Drużyna Pawła Woickiego na Uniwersjadę w Neapolu pojechała po medal. Celem minimum jest powtórzenie rezultatu z Tajpei, gdzie dwa lata temu biało-czerwoni wywalczyli srebro. Pierwszym rywalem na włoskim turnieju była Brazylia.
Spotkanie lepiej rozpoczęli Polacy, którzy na pierwszą przerwę techniczną zeszli z trzema punktami przewagi. Później nasi siatkarze powiększyli dystans do czterech oczek. Po drugiej przerwie Brazylijczycy wzięli się jednak w garść i doprowadzili do wyrównania. W pewnym momencie wyszli nawet na prowadzenie, ale biało-czerwoni skutecznie ich skontrowali. W rezultacie to zespół Pawła Woickiego wygrał 25:22.
Drugi set to prawdziwy pogrom Canarinhos. Polacy od początku dominowali w każdym elemencie gry i nawet nie pozwolili Brazylijczykom na jakiekolwiek riposty. W związku z tym od początku nasi siatkarze tylko powiększali przewagę. Tylko w jednym ustawieniu biało-czerwoni zdobyli siedem punktów z rzędu. Skończyło się na zdecydowanej wygranej 25 do… 11.

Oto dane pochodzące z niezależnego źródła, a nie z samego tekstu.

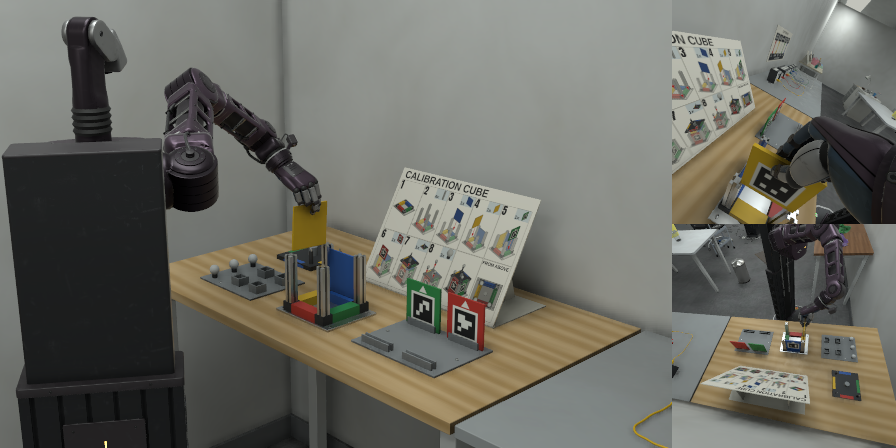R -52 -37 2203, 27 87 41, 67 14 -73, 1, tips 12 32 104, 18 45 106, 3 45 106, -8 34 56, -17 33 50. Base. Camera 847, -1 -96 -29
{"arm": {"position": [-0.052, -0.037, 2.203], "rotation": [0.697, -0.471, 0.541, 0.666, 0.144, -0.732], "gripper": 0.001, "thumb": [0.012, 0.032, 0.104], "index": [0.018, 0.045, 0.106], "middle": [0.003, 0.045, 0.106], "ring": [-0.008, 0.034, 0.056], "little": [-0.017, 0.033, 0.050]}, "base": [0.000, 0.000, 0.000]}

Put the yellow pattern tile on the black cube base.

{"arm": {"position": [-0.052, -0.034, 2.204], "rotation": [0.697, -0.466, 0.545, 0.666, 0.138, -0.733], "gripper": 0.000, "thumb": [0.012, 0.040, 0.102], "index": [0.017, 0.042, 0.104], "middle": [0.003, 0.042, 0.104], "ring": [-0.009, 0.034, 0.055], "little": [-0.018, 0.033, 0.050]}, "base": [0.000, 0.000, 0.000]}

Wstydliwa porażka musiała podziałać motywująco na Brazylijczyków, bo w kolejnej partii prezentowali się już o wiele lepiej. Wciąż jednak przez długi czas ustępowali podopiecznym Pawła Woickiego. Końcówka znów dostarczyła wielu emocji, bo doszło do remisu 23:23. W trudnej sytuacji Polacy wytrzymali napięcie i zwyciężyli dwie kolejne akcje.
Jutro biało-czerwoni zmierzą z Francją. W kolejnych dniach rywalami Polaków będą Iran i Kanada. Do ćwierćfinału awansują dwie najlepsze drużyny.